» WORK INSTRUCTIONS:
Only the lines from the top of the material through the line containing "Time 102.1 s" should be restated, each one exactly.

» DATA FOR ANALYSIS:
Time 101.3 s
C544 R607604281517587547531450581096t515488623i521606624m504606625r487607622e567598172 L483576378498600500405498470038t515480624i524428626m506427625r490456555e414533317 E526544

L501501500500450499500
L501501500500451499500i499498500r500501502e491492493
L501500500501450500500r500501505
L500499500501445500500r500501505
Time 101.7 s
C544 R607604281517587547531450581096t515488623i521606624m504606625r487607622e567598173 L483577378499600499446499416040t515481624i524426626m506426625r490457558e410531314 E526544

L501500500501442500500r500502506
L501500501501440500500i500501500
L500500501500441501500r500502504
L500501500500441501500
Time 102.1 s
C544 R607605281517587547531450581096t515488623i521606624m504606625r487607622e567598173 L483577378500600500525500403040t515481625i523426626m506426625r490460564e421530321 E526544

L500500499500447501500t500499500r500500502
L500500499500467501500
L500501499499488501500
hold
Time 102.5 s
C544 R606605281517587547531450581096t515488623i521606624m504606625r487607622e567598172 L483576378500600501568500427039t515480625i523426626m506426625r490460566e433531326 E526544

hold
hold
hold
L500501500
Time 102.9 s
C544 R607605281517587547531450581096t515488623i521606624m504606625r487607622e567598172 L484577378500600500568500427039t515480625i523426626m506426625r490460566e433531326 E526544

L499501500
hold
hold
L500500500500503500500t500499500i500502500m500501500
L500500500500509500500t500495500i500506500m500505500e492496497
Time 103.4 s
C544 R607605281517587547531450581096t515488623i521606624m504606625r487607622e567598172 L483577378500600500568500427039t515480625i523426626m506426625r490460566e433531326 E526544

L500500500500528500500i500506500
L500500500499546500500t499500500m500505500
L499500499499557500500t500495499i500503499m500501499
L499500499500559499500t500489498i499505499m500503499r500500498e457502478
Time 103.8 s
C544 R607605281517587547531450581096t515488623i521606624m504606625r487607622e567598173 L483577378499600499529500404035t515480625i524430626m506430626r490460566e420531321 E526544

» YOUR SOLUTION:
Time 101.3 s
C544 R607604281517587547531450581096t515488623i521606624m504606625r487607622e567598172 L483576378498600500405498470038t515480624i524428626m506427625r490456555e414533317 E526544

L501501500500450499500
L501501500500451499500i499498500r500501502e491492493
L501500500501450500500r500501505
L500499500501445500500r500501505
Time 101.7 s
C544 R607604281517587547531450581096t515488623i521606624m504606625r487607622e567598173 L483577378499600499446499416040t515481624i524426626m506426625r490457558e410531314 E526544

L501500500501442500500r500502506
L501500501501440500500i500501500
L500500501500441501500r500502504
L500501500500441501500
Time 102.1 s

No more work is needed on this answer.